Pour la première fois au monde, Head & Shoulders propose à ses clients un flacon de shampoing composé à 25% de plastique récupéré sur les littoraux et recyclé.

Head and Shoulders, marque de shampoing bien connue, fait une tentative "développement durable" intéressante, que les clients ne manqueront pas de remarquer dans les rayons de leur supermarché favori. La marque, propriété de la tentaculaire multinationale Procter & Gamble, troque en effet ses traditionnels flacons blancs contre une version noire du plus bel effet. Sa particularité ? Etre faite, pour 25% de sa composition, de plastique recyclé.

Pour cela, Head and Shoulders s'est rapprochée d'une centaine d'ONG qui, grâce à la mobilisation de 1500 volontaires, ont collecté 3 tonnes de macro-déchets en plastique sur les plages de France et d'Europe du Nord. Soulignons bien ici la notion de "macro-déchets" : on parle bel et bien de résidus de taille conséquente, généralement ceux abandonnés par les utilisateurs des plages, ou apportés depuis l'intérieur des terres par le vent, pas de lambeaux rejetés par l'océan et trop dégradés pour être exploités. Cette masse de déchets, centralisée, a été triée pour mettre de côté le polyéthylène qui, lui, a ensuite été transformé en petites billes, matières premières du processus de recyclage.

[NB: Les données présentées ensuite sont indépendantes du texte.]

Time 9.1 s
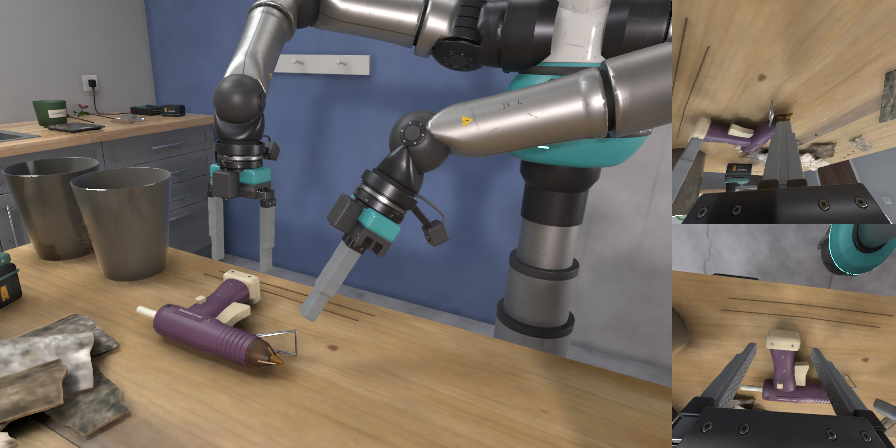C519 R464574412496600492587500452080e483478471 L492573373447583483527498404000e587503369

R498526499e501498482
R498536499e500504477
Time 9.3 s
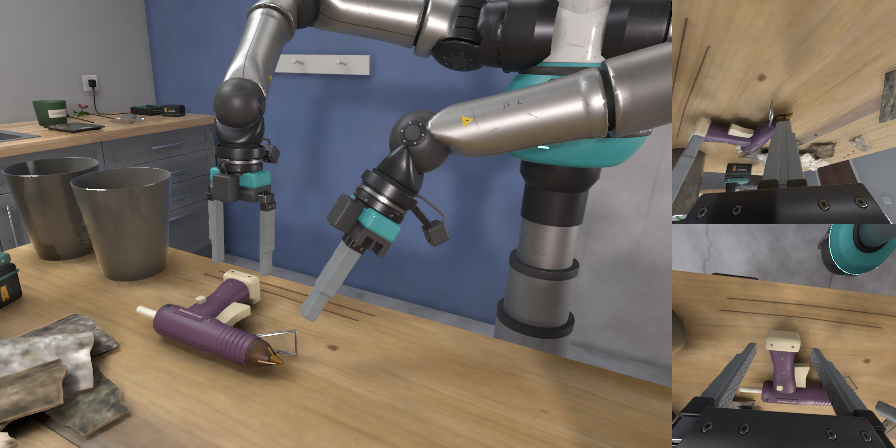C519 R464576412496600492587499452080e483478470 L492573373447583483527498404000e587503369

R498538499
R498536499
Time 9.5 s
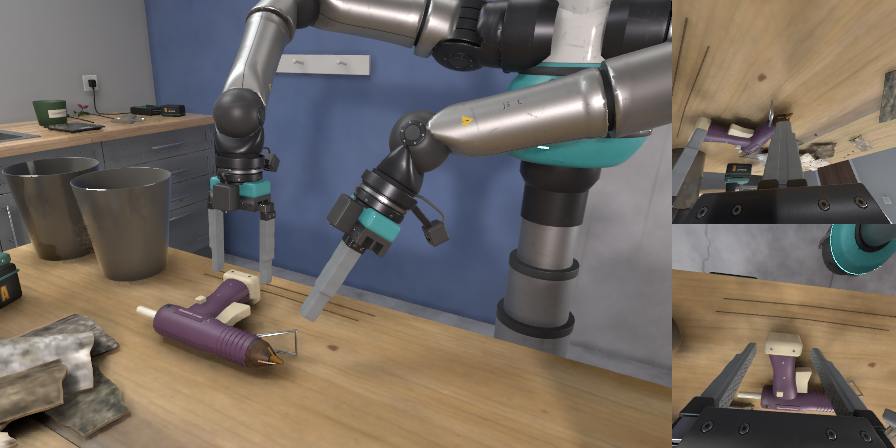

Au total, c'est la moitié du volume collecté qui a pu être réutilisé et réinjecté dans le circuit de production des flacons, désormais composé d'une fine couche de plastique recyclé, piégée entre deux couches de plastique traditionnel, pour assurer solidité et étanchéité au nouveau produit. Mine de rien, ce nouveau packaging aura demandé pas moins de 10 mois de travail aux ingénieurs de Head & Shoulders. 150 000 de ces flacons sont d'ores et déjà mis en rayon dans les magasins Carrefour, partout en France et accessibles à chacun(e) d'entre nous. Si l'effort est louable, certaines voix dissonnantes provenant d'association de protection des océans se font entendre : réfléchir à une diminution drastique du recours à un matériau issu de l'industrie pétrolière serait plutôt la priorité, et cette opération qui représente une goutte d'eau dans l'océan de la pollution, relèverait plutôt du coup marketing.

Chacun se fera son avis, mais rappelons que quelques 150 millions de tonnes de déchets plastiques jonchent les mers du globe, alors chaque opération qui évite à cette masse de grossir, aussi modeste d'ampleur soit-elle, et même si le but recherché tient plus de l'amélioration d'image que de la sauvegarde de la planète, mérite, à nos yeux, d'être mise en avant.